HNF collaborates with Rarebase on a Drug Discovery Platform to develop treatments for Charcot-Marie-Tooth (CMT)

The Hereditary Neuropathy Foundation (HNF), in partnership with Rarebase, is leading the charge in the first-ever research initiative to tackle multiple types of CMT in one project. Rarebase is a public benefit biotech company focused on accelerating therapy development for rare diseases with its tech-enabled drug discovery platform called “Function”. Rarebase will screen a compound library of thousands of FDA-approved drugs and novel drugs, targeting ten subtypes of Charcot-Marie-Tooth (CMT).

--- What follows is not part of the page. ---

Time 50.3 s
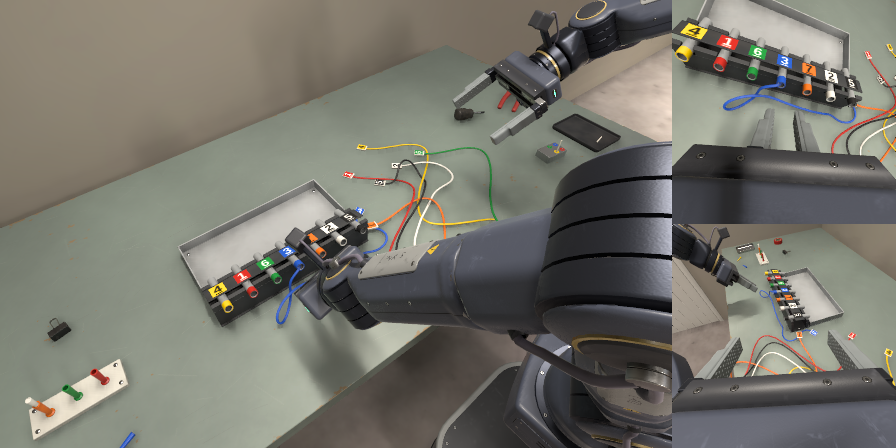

The primary goal of the collaboration is to identify the most promising drugs for each subtype of CMT and test these candidate drugs in patient-derived cellular models, specifically; Induced Pluripotent Stem Cell derived neurons (iPSC-neurons). These cell-based models will enable the collaboration to identify and characterize potential therapies more quickly and cost effectively and reduce our dependence on research animal studies. In addition, HNF’s Patient-Driven Therapeutic Research In Accelerated Discovery (TRIAD) program will connect Rarebase with its CMT researchers, clinicians, and other stakeholders worldwide to potentially expand the research team.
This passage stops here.